For the magnetic dipole example, we carry the derivation out with the magnetic field \(H\) set at some unspecified value. The results all depend on \(H\) as well as \(E\).
\begin{align*}
1 &=p(U)+p(D) \tag{9.33} \\
\widetilde{E} &=e(U) p(U)+e(D) p(D) \\
&=m_{d} H[p(U)-p(D)] \tag{9.34} \\
S &=p(U) \log _{2}(\frac{1}{p(A)})+p(D) \log _{2}(\frac{1}{p(D)}) \tag{9.35}
\end{align*}
The entropy is the largest, for the energy \(\widetilde{E}\) and magnetic field \(H\), if
\begin{align*}
p(U) &= 2^{-\alpha} 2^{-\beta m_{d} H} \tag{9.36} \\
p(D) &= 2^{-\alpha} 2^{\beta m_{d} H} \tag{9.37}
\end{align*}
where
\(\alpha=\log _{2}\Big (2^{-\beta m_{d} H}+2^{\beta m_{d} H}\Big ) \tag{9.38}\)

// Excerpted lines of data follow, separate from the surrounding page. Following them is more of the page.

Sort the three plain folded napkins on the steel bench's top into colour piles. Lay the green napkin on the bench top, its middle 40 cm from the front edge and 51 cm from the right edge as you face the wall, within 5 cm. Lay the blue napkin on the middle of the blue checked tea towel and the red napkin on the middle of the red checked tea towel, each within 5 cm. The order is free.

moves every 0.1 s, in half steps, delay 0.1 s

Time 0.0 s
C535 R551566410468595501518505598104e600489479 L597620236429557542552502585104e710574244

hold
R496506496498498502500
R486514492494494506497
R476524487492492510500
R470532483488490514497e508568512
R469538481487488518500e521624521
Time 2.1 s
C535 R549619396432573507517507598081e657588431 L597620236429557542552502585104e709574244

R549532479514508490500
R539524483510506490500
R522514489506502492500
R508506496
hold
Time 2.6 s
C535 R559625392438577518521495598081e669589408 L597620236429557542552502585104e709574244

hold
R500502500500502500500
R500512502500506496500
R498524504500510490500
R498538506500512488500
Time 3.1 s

and \(\beta\) is the value for which \(f(\beta)\) = 0 where
\(f(\beta)=(m_{d} H-\widetilde{E}) 2^{-\beta(m_{d} H-\widetilde{E})}-(m_{d} H+\widetilde{E}) 2^{\beta(m_{d} H+\widetilde{E})} \tag{9.39}\)
Note that this example with only one dipole, and therefore only two states, does not actually require the Principle of Maximum Entropy because there are two equations in two unknowns, \(p(U)\) and \(p(D)\) (you can solve Equation 9.39 for \(\beta\) using algebra). If there were two dipoles, there would be four states and algebra would not have been sufficient. If there were many more than four possible states, this procedure to calculate \(\beta\) would have been impractical or at least very difficult. We therefore ask, in Chapter 11 of these notes, what we can tell about the various quantities even if we cannot actually calculate numerical values for them using the summation over states.